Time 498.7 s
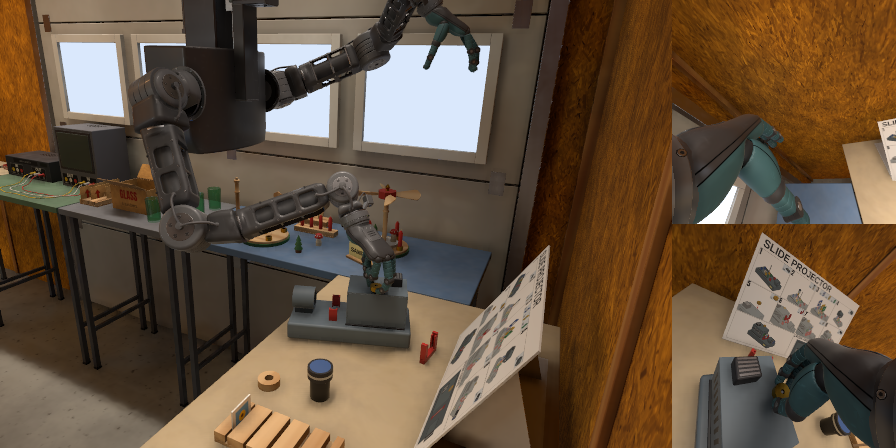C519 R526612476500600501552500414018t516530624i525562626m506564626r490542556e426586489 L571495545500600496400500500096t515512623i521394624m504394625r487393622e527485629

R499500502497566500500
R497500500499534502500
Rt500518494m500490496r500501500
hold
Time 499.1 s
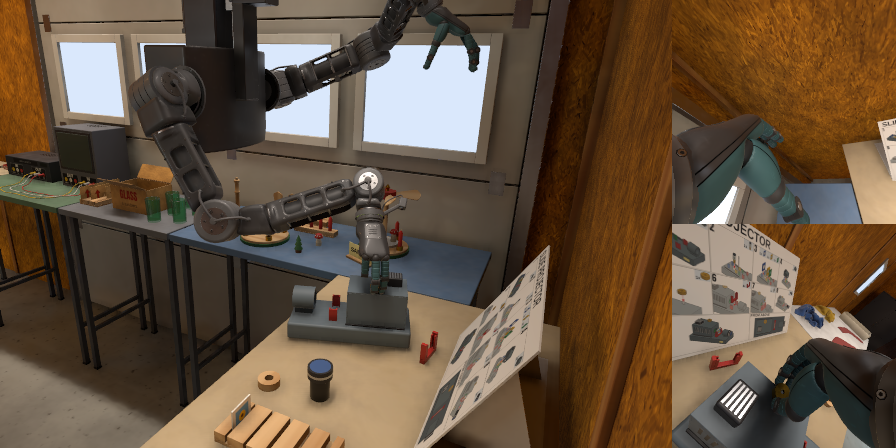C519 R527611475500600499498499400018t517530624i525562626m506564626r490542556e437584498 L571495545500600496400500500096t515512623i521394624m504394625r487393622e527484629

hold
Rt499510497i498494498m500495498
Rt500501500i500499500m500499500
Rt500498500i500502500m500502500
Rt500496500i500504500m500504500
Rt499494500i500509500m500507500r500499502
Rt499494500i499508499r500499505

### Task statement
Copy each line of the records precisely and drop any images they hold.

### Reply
Time 498.7 s
C519 R526612476500600501552500414018t516530624i525562626m506564626r490542556e426586489 L571495545500600496400500500096t515512623i521394624m504394625r487393622e527485629

R499500502497566500500
R497500500499534502500
Rt500518494m500490496r500501500
hold
Time 499.1 s
C519 R527611475500600499498499400018t517530624i525562626m506564626r490542556e437584498 L571495545500600496400500500096t515512623i521394624m504394625r487393622e527484629

hold
Rt499510497i498494498m500495498
Rt500501500i500499500m500499500
Rt500498500i500502500m500502500
Rt500496500i500504500m500504500
Rt499494500i500509500m500507500r500499502
Rt499494500i499508499r500499505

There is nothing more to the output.